Good morning! Here’s what’s up.

Clips ✂️
Ripple to Drop Cross-Appeal Against SEC, Ending Years-Long Legal Battle With SEC
The years-long legal battle between Ripple and the U.S. Securities and Exchange Commission (SEC) appears to have finally come to an end, after Ripple Labs CEO Brad Garlinghouse announced Friday that the company plans to drop its cross-appeal in the case.
“Ripple is dropping our cross appeal, and the SEC is expected to drop their appeal, as they’ve previously said,” Garlinghouse wrote on X. “We’re closing this chapter once and for all, and focusing on what’s most important – building the Internet of Value. Lock in.”
👉 As discussed in this Bloomberg Law article,
If the parties drop the appeals, the injunction stays in place and Ripple won’t be able to sell its XRP token to institutional investors, attorneys told Bloomberg Law. It will also have to pay $75 million more than the SEC agreed to in the proposed settlement. But if they move forward with their appeals, they risk creating a precedent unfavorable for the crypto industry, attorneys said.
Two Workers for SEC’s EDGAR System Charged with Insider Trading
Two men who worked for the Securities and Exchange Commission’s EDGAR public filing system were charged with insider trading after allegedly pocketing $1 million by stealing non-public information obtained through their jobs.
Justin Chen and Jun Zhen, both of Brooklyn, New York, were charged in a federal complaint with obtaining material, non-public information about companies like Purple Innovation Inc., Ondas Holdings Inc., SigmaTron International Inc., and Signing Day Sports Inc. through their work at EDGAR, according to Brooklyn US Attorney Joseph Nocella.
Prosecutors say that between March and June 2025 the pair engaged in a scheme to obtain information about these companies, which announced they had entered into merger agreements or partnerships “that resulted in significant increases in the share price of each company’s stock.”
Chen, 31, and Zhen, 29, purchased shares in the companies before the announcements, “and sold those shares at a significant profit immediately after the announcement,” according to a complaint filed in federal court in Brooklyn. “In total, Chen and Zhen have made a profit of more than $1 million from their trading.”

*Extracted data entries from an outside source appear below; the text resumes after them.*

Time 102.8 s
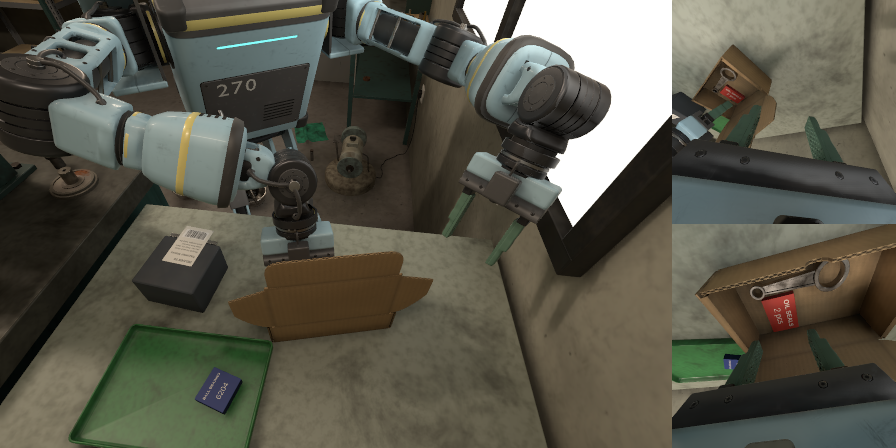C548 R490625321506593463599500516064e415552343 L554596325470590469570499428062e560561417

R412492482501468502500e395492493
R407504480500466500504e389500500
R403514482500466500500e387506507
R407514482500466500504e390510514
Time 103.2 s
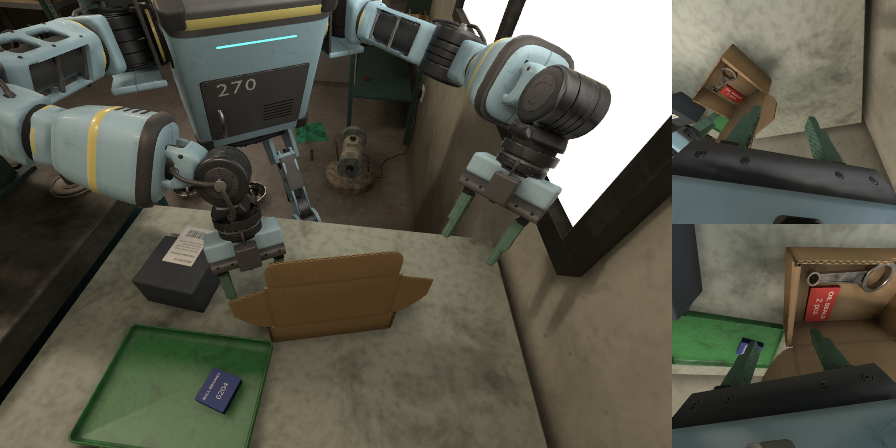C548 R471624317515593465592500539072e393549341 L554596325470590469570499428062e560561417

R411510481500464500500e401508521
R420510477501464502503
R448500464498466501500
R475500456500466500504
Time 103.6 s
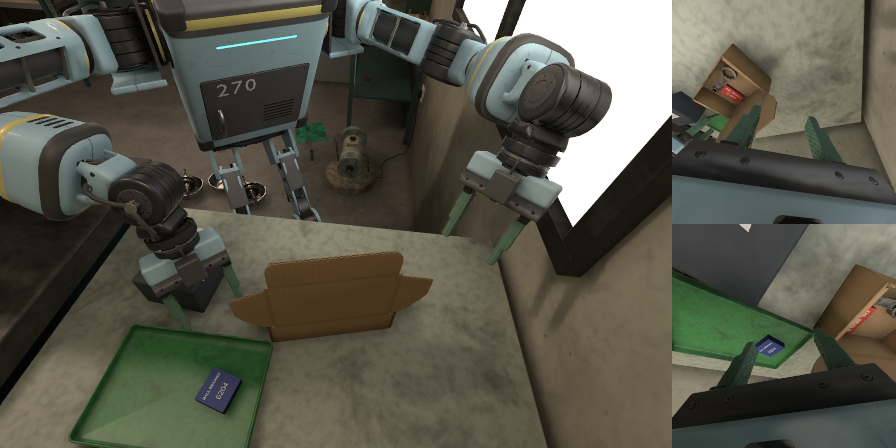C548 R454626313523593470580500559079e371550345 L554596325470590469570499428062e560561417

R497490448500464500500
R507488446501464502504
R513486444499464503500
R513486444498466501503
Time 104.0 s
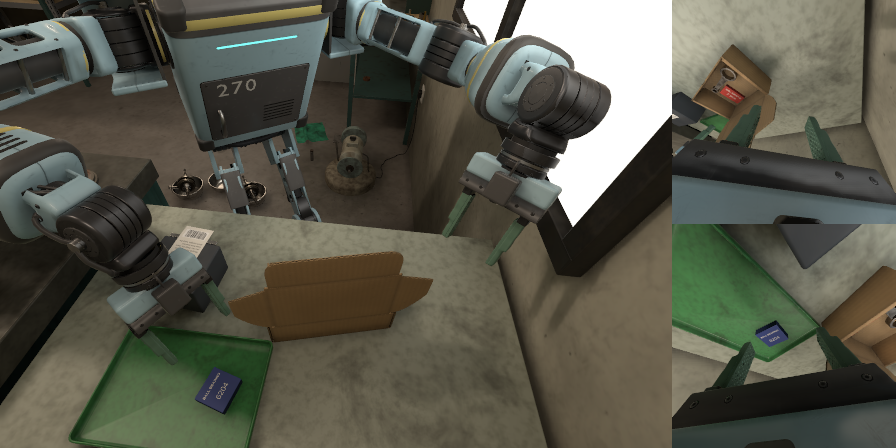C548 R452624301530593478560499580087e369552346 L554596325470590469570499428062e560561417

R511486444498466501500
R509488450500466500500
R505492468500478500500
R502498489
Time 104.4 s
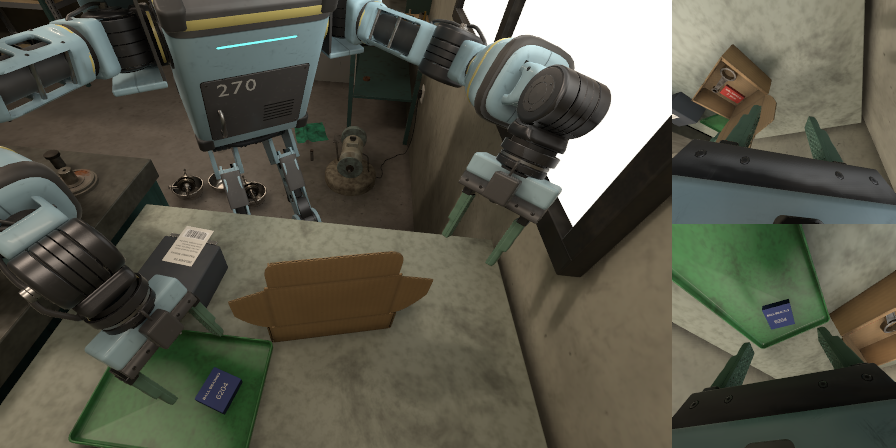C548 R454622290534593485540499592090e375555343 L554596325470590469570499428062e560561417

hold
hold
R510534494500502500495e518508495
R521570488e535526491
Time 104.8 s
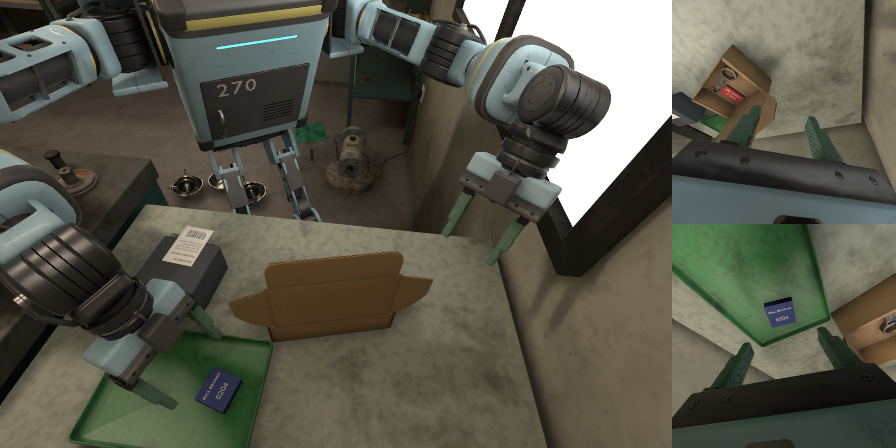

The article adds that FBI agents arrested Chen and Zhen Friday night at JFK airport as they were planning to board a flight to Hong Kong.
👉 Can someone who understands the SEC’s relationship with the EDGAR system please clarify whether Chen and Zhen are SEC employees? The article says they “worked for the Securities and Exchange Commission’s EDGAR public filing system” but as far as I can tell the EDGAR Business Office is just a part of the SEC—correct?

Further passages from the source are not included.